When the Meta-backed 2Africa submarine cable landed at Qua Iboe Beach in Akwa Ibom State on February 20, 2024, it quietly changed the shape of Nigeria’s internet infrastructure. For the first time, an international subsea cable landed on Nigerian soil outside Lagos, breaking a decades-long pattern that had funnelled almost all of the country’s global internet traffic through a single coastal city.
For Equinix, which facilitated the landing through MainOne Solutions by Equinix, the move marked the beginning of a broader plan to build a second digital anchor for Nigeria in the South-South region. The goal is to reduce the country’s heavy dependence on Lagos, improve resilience, lower latency and costs, and extend high-quality connectivity closer to where millions of users live and work.
Since the cable landing, MainOne has built out the infrastructure needed to turn raw subsea capacity into a functioning digital gateway. This includes a modular cable landing station in Akwa Ibom, about 250 kilometres of new terrestrial fibre linking the state to Rivers, expanded metro fibre networks in both states, and a new carrier-neutral data centre in Port Harcourt known as PR1. Together, these elements form an alternative entry and exit point for international internet traffic serving the South-South, South-East and beyond.

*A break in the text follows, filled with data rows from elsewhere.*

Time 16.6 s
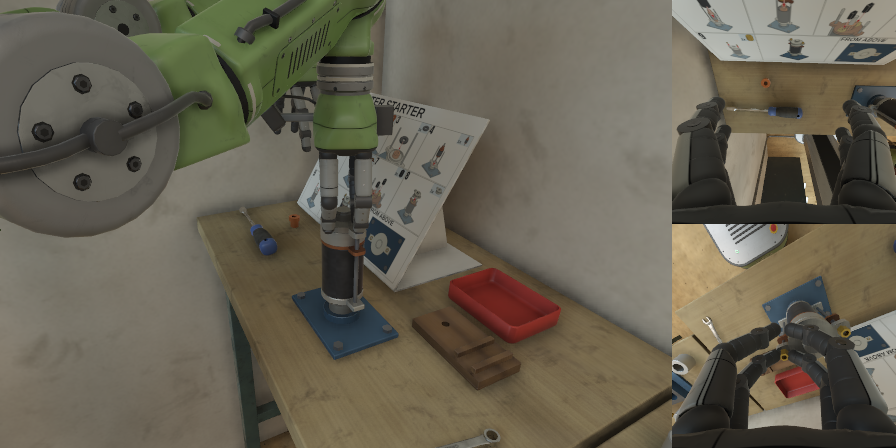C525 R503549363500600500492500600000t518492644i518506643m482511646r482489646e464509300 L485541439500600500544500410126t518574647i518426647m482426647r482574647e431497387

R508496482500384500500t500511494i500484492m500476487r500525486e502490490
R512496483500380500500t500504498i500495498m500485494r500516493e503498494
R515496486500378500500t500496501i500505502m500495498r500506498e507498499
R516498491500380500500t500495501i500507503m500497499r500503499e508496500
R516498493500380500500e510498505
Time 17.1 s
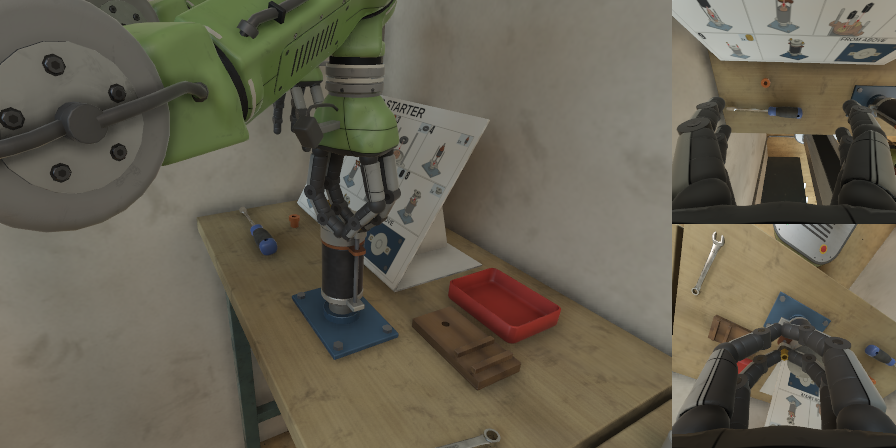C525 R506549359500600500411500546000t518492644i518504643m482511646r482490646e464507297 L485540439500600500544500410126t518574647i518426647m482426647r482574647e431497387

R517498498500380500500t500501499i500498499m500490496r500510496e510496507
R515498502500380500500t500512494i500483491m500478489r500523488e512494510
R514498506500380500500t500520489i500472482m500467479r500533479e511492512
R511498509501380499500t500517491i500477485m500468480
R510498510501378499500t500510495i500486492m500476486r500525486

Nigeria’s internet infrastructure has long suffered from overconcentration in Lagos. While clustering subsea cables there offered efficiencies, it also created a single point of failure. That risk became clear in March 2024 when an underwater landslide off the coast of Côte d’Ivoire damaged multiple major cables that follow similar seabed routes into Lagos, disrupting connectivity across West Africa. By establishing an independent landing outside Lagos, Equinix says it has diversified national risk and created a fallback pathway for critical communications.

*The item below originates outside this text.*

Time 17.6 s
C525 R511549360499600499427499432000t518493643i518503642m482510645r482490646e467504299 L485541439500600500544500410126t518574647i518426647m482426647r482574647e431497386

Beyond resilience, the project also addresses performance issues. Traffic from cities like Port Harcourt has historically travelled to Lagos and often overseas before returning, creating unnecessary delays known as the “trombone effect.” By hosting connectivity, cloud services and interconnection closer to users, Equinix says latency drops noticeably, improving everyday internet experiences for businesses and consumers.

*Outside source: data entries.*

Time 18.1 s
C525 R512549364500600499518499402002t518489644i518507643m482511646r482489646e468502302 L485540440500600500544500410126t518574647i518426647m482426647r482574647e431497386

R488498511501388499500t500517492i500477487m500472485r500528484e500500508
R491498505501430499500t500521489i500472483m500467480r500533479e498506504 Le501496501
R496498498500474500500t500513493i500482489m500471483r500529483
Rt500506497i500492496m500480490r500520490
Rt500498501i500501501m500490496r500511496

The 2Africa cable itself spans 45,000 kilometres and has a design capacity of up to 180 terabits per second, but Equinix does not own the cable. Its role is to provide the landing facilities, fibre backhaul and data centres that allow network operators, cloud providers and enterprises to access that capacity locally. Since acquiring MainOne in 2022, Equinix has become a central player in West Africa’s subsea and interconnection ecosystem.
PR1, the new Port Harcourt data centre, is already live and onboarding customers. Designed as an interconnection hub, it allows networks and content providers to exchange traffic locally, reducing reliance on Lagos-based infrastructure and cutting backhaul costs. This local interconnection also enables disaster recovery strategies, allowing businesses to mirror operations between Lagos and Port Harcourt.
Choosing Akwa Ibom came down to a mix of regulatory openness, population density and economic relevance. The South-South is home to tens of millions of people, major oil and gas operations, and a growing base of enterprises and digital consumers. However, building there was not without challenges. The subsea route crossed multiple oil and gas pipelines, and the terrestrial fibre passed through several states, requiring extensive coordination with regulators, security agencies and local authorities. Cable security remains an ongoing concern, given persistent issues with vandalism and theft.
Equinix argues that digital infrastructure should be treated as critical national infrastructure, given its role in banking, healthcare, education and commerce. By lowering costs, improving reliability and keeping traffic local, the company believes the South-South gateway can unlock broader economic benefits, from cloud adoption and fintech resilience to creative industries, telemedicine and online learning.
Globally, Equinix operates in more than 70 markets and positions itself as the connective tissue of the internet rather than a consumer-facing brand. In Nigeria, the South-South expansion fits into that wider strategy: shortening the physical distance data must travel, embedding connectivity within local economies, and ensuring the country stays online even when Lagos is disrupted.
Long defined by oil and gas, the South-South is now being positioned as something more—a second digital anchor that balances Lagos and supports Nigeria’s growing connectivity ambitions.